Note №34 made the case that an evolvable harness is a moving target your audit cannot pin. Self-Harness removes the last human from the mechanism that moves it, and for a regulated buyer that is a change-management problem before it is anything else. The FCA's SS1/23 model-risk expectations assume a change to a production system is proposed, reviewed by someone other than the author, approved, and recorded. An agent that edits and approves its own scaffolding between Monday and Friday satisfies none of those four, by design. Your model sign-off is frozen and increasingly beside the point; the behaviour moved underneath it, and the approval that let it move was the system approving itself.

The ICO angle is sharper still. UK GDPR Article 22 and the ICO guidance on explaining decisions require you to describe the logic that produced an outcome affecting a person. "The harness modified its observation formatting after self-diagnosing a failure pattern, which changed what the model attended to" is not an explanation you can give a data subject, and it is not one you can reconstruct unless every self-edit is logged at the fidelity of the decision itself. For a Local Authority running an agent on benefits or housing triage, the public-law duty to give reasons attaches to the decision the system reached.

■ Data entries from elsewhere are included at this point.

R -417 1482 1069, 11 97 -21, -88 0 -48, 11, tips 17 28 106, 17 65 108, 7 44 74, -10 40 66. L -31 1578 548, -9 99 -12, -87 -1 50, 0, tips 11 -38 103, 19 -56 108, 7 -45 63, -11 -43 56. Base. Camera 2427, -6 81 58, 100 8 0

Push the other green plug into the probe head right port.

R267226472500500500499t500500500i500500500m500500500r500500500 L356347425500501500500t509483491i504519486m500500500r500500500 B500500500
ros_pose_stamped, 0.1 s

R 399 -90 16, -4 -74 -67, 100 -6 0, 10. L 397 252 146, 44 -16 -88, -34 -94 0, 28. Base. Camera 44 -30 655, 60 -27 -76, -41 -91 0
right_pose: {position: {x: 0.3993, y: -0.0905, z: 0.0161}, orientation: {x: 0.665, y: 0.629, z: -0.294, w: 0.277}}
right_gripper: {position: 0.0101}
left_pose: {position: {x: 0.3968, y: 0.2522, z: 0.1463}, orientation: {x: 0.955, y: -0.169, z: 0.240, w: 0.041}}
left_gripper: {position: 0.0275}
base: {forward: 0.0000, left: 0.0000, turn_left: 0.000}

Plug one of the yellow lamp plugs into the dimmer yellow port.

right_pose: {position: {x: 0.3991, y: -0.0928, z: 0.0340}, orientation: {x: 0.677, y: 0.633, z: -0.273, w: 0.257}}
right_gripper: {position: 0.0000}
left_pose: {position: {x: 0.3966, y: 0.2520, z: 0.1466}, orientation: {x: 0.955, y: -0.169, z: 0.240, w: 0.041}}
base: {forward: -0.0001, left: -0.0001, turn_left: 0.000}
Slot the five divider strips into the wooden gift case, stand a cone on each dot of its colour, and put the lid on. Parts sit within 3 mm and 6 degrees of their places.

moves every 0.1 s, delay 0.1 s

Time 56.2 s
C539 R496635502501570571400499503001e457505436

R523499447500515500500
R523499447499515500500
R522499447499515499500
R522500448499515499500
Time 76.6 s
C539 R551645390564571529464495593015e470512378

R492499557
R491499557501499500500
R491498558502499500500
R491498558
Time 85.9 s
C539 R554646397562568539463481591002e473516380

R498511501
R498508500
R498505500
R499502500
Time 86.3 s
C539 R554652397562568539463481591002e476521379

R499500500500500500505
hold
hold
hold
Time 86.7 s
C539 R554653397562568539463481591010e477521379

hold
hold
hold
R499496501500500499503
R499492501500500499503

If the harness that shaped it approved its own last change with no human and no record, the authority cannot meet a reasons request and cannot defend the decision on review.

§5The substrate fix, and what it does not settle

The fix is not to ban the mechanism. The capability is too useful to refuse, and done right the trace data Self-Harness already needs is the same data an auditor needs. The missing piece is a reviewer the loop does not contain. Let the agent mine its weaknesses and propose edits, then route the accept-or-reject decision through a gate that does not share the agent's pass-the-bench objective: an independent validation set the agent never sees, a human approval for any edit that touches a consequential tool, and a tamper-evident log of every proposed change, accepted or not, pinned to the harness version that was live for each decision. None of that is in the paper, and it should not be. It is an efficiency-and-capability result and an honest one.

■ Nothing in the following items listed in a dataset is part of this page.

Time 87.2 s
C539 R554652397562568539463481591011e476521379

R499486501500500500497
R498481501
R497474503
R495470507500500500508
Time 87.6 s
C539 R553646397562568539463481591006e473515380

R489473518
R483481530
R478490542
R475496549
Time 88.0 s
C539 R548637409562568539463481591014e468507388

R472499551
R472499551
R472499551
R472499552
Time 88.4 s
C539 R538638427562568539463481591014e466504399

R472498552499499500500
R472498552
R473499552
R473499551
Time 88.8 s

What it does not settle is everything on the substrate side. It does not log its edits as auditable change records, it does not separate the proposer from the approver, and it does not say how a self-modified harness behaves on inputs outside the traces it learned from — which is exactly where a regulated buyer carries the most exposure. The twenty-point lift is real on Terminal-Bench; it is unmeasured on your distribution, and the system that produced it is the same one that decided it was safe to ship. For anyone building on this, the technique is sound and the gains are likely real. The work that remains is putting a reviewer back into a loop that was built to need none.

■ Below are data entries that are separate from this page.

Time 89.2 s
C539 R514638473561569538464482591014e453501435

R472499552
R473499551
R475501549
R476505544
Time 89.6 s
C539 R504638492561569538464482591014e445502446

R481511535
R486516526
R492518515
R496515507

Methodology note. This Note reads Self-Harness (arXiv:2606.09498, Shanghai Artificial Intelligence Laboratory; Zhang et al.) as a capability result with an undeclared governance footprint. Triggers: substrate-relevant (a self-modifying, self-approving harness changes what must be reviewed, logged, and version-pinned at runtime); non-duplicative (the haul and our own coverage scored the harness as a moving target in Note №34, and reproduced a different adaptive-harness paper — arXiv:2606.01770 — in today's ship; neither named the self-certification problem this paper introduces); regulated-buyer link (FCA SS1/23 change and model-risk expectations, UK GDPR Art.22 and ICO explainability guidance, and the public-law duty to give reasons all assume a reviewer the author is not). Numbers read from the paper: held-out pass rates on Terminal-Bench-2.0 rose 40.5→61.9 (MiniMax M2.5), 23.8→38.1 (Qwen3.5-35B-A3B), 42.9→57.1 (GLM-5). Now built: we shipped that reference pattern the same day — Reviewer Back in the Loop keeps trace-driven harness improvement but routes every accept-or-reject through an independent gate the proposer cannot reach, and records each one in a tamper-evident change log.